Mientras él trabajaba para soltar el ancla, Nadia fue trastabillando por el interior, recogiendo cosas que no necesitarían y llevándolas al compartimiento de bombas: una lámpara, uno de los colchones, la mayoría de los utensilios de cocina y el servicio de mesa, algunos libros, todas las muestras de rocas. Una vez dentro, las expulsó con felicidad. Si alguna vez algún viajero se encontraba con ese montón de cosas, pensó, seguramente se preguntaría qué demonios habría sucedido.
Tuvieron que acelerar los dos propulsores al máximo para desenganchar el ancla, y empezaron a volar como una hoja en noviembre. Mantuvieron los propulsores al máximo y ganaron altura lo más rápidamente posible; había unos volcanes pequeños entre Olimpo y Tharsis, y Arkadi quería pasar a varios cientos de metros por encima. La pantalla del radar les mostró que el Monte Ascraeus iba quedando atrás. Cuando estuvieran bien al norte, podrían virar hacia el este y bordear el flanco septentrional de Tharsis, y luego descender hasta la Colina Subterránea.
Pero, a medida que transcurrían las largas horas, se dieron cuenta de que el viento bajaba por la vertiente norte de Tharsis y soplaba de proa, de modo que incluso yendo a máxima potencia hacia el sudeste, sólo avanzaban hacia el nordeste. Intentando avanzar con el viento de través, el pobre Punta de Flecha se balanceaba como un columpio, lanzándolos arriba y abajo.
La oscuridad cayó de nuevo. Fueron impulsados más al nordeste.
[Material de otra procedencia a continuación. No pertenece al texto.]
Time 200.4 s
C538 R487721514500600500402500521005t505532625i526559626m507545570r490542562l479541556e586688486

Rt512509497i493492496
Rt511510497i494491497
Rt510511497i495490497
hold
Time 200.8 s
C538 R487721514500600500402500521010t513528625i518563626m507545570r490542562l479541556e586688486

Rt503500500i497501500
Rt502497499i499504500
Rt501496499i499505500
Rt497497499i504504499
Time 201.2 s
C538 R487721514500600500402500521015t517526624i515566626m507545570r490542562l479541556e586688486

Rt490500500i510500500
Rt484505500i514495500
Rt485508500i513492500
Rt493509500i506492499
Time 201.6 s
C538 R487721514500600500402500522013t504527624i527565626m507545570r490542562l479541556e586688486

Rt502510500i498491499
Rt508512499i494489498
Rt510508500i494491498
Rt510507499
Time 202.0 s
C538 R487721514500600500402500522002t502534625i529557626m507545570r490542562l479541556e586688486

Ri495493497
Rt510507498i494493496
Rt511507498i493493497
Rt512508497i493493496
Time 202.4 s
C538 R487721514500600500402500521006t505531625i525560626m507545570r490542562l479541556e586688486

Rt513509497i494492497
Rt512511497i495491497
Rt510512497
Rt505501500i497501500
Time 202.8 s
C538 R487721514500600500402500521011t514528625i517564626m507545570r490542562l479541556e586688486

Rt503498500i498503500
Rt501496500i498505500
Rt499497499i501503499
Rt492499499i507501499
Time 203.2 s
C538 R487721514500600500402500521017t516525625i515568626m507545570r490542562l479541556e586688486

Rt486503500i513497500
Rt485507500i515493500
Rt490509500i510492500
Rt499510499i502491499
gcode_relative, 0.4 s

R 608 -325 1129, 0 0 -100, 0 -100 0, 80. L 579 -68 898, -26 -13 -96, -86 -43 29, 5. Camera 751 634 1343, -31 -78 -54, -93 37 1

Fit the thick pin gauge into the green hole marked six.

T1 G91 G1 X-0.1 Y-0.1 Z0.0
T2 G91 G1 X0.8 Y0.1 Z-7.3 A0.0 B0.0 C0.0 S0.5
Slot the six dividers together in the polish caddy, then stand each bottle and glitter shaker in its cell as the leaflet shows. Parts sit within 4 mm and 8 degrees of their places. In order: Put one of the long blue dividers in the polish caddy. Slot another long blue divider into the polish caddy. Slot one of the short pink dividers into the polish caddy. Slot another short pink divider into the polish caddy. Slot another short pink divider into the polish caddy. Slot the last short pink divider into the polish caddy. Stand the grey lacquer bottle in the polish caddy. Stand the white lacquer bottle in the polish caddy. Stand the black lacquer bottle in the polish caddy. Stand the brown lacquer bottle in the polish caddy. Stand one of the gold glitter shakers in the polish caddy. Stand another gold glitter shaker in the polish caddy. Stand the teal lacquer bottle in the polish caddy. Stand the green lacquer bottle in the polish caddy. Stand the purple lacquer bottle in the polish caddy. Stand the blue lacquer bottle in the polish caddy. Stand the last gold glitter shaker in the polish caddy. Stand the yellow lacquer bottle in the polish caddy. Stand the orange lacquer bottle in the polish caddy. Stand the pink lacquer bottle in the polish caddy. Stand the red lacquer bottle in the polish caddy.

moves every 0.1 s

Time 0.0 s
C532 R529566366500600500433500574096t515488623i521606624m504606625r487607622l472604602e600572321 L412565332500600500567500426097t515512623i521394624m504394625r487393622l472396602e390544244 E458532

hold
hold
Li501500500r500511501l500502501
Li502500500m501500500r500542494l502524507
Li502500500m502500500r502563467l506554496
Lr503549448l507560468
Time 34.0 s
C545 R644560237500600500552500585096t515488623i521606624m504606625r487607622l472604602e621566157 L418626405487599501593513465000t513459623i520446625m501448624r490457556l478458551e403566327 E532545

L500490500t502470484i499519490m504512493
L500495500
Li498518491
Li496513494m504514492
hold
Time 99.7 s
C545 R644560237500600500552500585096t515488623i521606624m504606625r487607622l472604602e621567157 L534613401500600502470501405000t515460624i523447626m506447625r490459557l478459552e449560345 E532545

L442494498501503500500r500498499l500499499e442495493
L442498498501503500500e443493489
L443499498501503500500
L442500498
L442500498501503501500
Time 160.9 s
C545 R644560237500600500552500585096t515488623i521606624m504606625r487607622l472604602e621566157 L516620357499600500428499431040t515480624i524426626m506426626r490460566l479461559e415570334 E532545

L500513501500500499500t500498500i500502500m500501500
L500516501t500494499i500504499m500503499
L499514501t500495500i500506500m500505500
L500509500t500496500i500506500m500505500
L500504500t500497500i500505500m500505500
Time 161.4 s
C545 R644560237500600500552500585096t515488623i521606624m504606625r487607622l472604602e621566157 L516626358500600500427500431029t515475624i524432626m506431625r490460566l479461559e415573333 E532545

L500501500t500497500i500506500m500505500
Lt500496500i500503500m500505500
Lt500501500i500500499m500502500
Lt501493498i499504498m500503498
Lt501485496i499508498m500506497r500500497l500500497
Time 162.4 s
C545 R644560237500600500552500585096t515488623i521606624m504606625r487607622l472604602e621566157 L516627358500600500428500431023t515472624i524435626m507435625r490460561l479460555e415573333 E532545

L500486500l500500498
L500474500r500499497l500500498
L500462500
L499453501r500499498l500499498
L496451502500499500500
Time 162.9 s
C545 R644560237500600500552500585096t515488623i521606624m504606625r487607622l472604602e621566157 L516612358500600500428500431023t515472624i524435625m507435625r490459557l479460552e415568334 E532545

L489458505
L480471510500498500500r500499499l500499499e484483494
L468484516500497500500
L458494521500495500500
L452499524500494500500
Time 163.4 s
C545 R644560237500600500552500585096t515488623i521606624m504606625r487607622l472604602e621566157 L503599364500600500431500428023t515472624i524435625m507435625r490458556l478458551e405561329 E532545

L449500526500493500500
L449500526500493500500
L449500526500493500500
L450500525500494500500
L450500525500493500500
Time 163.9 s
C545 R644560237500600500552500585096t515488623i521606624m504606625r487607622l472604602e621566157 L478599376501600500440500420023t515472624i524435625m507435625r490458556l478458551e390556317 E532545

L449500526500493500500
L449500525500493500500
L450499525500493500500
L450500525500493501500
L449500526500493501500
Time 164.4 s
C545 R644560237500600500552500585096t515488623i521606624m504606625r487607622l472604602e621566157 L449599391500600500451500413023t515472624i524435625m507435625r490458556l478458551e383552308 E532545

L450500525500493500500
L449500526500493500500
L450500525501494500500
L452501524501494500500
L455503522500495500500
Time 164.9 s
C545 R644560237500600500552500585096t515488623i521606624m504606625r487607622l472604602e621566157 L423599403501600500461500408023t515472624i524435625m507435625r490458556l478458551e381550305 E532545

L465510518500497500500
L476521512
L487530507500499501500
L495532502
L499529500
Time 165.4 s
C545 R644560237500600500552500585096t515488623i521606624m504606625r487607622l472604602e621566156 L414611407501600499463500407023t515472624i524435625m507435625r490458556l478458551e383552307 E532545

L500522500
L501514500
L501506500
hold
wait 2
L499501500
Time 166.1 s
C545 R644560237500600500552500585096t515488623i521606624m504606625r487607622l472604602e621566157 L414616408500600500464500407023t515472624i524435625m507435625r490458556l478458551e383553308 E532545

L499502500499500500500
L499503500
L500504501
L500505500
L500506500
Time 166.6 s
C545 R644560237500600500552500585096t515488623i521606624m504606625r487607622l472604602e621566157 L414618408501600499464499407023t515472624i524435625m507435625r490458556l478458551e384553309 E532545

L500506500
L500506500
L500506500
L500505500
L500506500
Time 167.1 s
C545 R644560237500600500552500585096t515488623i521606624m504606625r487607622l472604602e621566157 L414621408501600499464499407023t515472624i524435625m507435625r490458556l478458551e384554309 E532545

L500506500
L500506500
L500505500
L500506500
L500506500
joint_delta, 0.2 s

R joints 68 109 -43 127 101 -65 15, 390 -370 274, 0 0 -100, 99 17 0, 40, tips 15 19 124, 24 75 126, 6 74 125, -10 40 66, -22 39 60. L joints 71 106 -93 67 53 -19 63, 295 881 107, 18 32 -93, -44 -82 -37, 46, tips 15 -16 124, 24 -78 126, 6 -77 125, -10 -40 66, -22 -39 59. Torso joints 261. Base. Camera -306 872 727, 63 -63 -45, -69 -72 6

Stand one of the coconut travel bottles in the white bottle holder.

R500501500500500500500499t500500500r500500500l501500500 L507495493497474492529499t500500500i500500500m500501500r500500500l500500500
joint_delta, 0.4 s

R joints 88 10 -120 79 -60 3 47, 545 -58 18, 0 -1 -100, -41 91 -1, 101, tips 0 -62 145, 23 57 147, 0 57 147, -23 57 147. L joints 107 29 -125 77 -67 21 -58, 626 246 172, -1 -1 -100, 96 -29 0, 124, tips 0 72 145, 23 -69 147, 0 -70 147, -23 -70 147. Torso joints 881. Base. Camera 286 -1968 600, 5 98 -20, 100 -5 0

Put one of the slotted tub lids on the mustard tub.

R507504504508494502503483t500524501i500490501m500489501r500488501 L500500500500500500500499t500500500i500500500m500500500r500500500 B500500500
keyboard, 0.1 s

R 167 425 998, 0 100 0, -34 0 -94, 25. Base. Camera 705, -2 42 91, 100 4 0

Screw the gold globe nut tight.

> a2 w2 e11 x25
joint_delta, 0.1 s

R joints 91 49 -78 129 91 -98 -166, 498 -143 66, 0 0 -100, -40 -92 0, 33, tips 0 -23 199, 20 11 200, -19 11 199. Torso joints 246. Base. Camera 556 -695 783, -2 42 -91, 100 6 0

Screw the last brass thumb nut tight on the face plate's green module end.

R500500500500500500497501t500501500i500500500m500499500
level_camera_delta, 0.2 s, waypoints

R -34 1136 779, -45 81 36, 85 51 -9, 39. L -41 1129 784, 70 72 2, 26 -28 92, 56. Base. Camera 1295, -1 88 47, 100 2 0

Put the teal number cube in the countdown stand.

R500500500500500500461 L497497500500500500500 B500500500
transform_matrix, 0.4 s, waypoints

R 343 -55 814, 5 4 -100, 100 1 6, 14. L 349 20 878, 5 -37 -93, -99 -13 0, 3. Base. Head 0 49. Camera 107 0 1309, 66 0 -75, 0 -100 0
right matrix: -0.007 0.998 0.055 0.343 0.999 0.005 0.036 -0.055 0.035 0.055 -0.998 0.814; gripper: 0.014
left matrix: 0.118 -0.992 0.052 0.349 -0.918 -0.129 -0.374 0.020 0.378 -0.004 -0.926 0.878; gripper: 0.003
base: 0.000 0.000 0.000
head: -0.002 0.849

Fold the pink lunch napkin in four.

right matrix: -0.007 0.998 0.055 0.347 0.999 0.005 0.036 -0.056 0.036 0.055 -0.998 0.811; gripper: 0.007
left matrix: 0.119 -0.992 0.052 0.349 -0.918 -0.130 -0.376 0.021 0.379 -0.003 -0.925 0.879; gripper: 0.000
Con ese rumbo, iban a pasar a varios cientos de kilómetros de la Colina Subterránea. Después, nada; ningún emplazamiento, ningún refugio. Serían empujados sobre Acidalia, hacia Vastitas Borealis, hacia el mar petrificado y vacío de las dunas negras. Y no tenían ni comida ni agua suficientes para circunnavegar el planeta otra vez y volver a intentarlo.
Sintiendo el polvo en la boca y los ojos, Nadia regresó a la cocina y calentó una comida para los dos. Estaba exhausta, y cuando el olor de la comida llenó el aire, se dio cuenta de que también tenía mucha hambre. Sed también, y el reciclador de agua funcionaba con hidrazina.
Al pensar en el agua, le vino a la mente una imagen del viaje al polo norte: aquella galería rota de permafrost, con un vertido blanco de hielo de agua. ¿Por qué lo recordaba ahora?